Reputation: 18919
What is the best way to continuously process items added to the queue? I see the following method
queue.process
https://github.com/Automattic/kue#processing-jobs
but this will process and return. Items added after this call are obviously not processed.
I thought to do:
queue.on('job enqueue', function(id, type){
queue.process('email', function (job, done) {
console.log('processing one: ' + job.id);
done(null);
});
});
But not sure if this fires multiple process methods ignoring the current queue status?
EDIT:
I have created a handler to listen to the 'email' type, yet it is only called once given the scenario below. Unless I am missing something, I would expect process to be run exactly 10 times here?
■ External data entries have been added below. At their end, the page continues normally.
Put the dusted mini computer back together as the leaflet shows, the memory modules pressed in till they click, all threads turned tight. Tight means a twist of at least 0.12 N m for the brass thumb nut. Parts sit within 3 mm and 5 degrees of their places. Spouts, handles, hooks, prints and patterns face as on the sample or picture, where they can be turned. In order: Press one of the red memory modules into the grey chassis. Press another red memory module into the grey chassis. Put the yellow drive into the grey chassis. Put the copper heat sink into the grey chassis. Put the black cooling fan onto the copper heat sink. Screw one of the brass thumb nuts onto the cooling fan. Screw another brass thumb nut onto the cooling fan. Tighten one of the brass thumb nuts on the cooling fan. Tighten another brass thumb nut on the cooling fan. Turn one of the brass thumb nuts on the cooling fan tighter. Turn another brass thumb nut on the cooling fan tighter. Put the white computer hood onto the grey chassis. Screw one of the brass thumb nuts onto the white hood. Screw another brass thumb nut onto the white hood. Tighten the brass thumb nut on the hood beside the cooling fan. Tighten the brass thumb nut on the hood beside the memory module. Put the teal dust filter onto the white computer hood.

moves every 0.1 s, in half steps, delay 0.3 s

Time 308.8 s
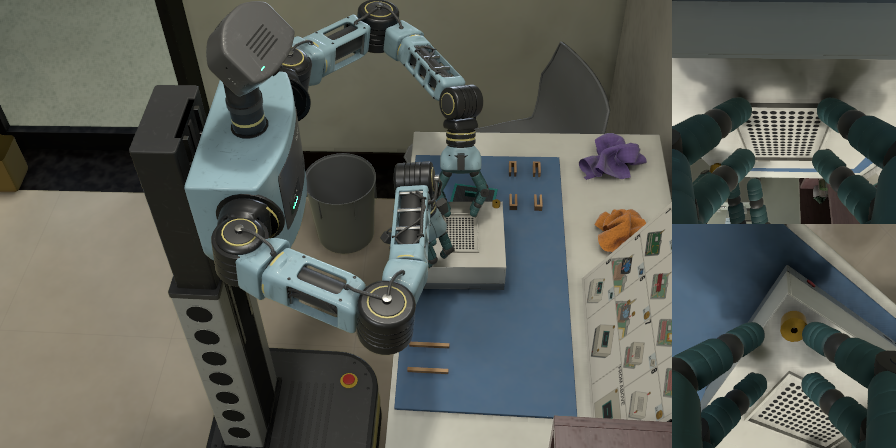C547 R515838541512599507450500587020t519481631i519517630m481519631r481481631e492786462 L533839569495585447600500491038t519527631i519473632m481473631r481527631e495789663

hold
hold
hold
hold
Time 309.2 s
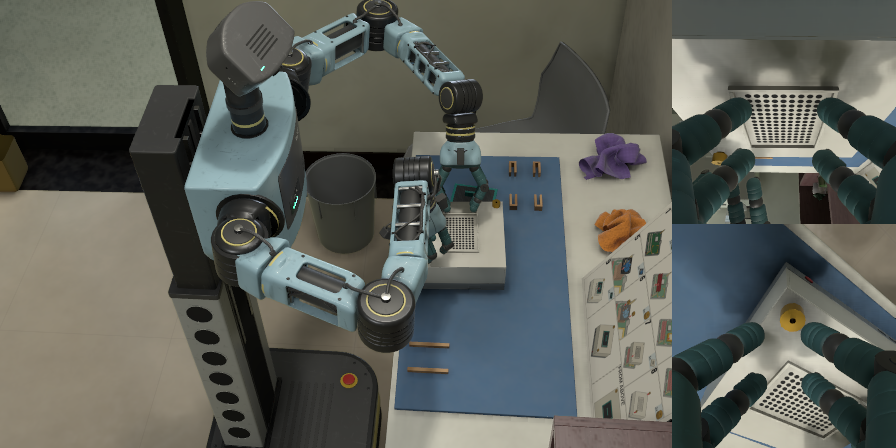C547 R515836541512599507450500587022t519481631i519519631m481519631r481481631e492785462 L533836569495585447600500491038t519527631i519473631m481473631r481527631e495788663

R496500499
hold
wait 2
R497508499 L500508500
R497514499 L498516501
const queue = kue.createQueue();
queue.process('email', function (job, done) {
email(job.id, job.data, done);
});
var email = function(id, email, done) {
console.log('job: %s, sent to: %s number: %s', id, email.to, email.number);
done(null, {result: 'OK'});
};
queue
.on('job enqueue', function (id, type) {
console.log('job %s got queued of type %s with id %s', id, type);
})
.on('job complete', function (id, result) {
console.log('job complete: ' + id);
});
for (var i = 0; i < 10; i++) {
queue
.create('email', {
title: 'welcome email for tj',
number: i,
to: '[email protected]',
template: 'welcome-email'
})
.removeOnComplete(true)
.save();
}
Upvotes: 3
Views: 2692
Reputation: 203359
The function passed to queue.process
will get called for each enqueued job.
Think of it as an event handler: it "listens" for (in this case) "email" events/jobs, and for each one the handler function will be called. So it's incorrect that "items added after this call are obviously not processed".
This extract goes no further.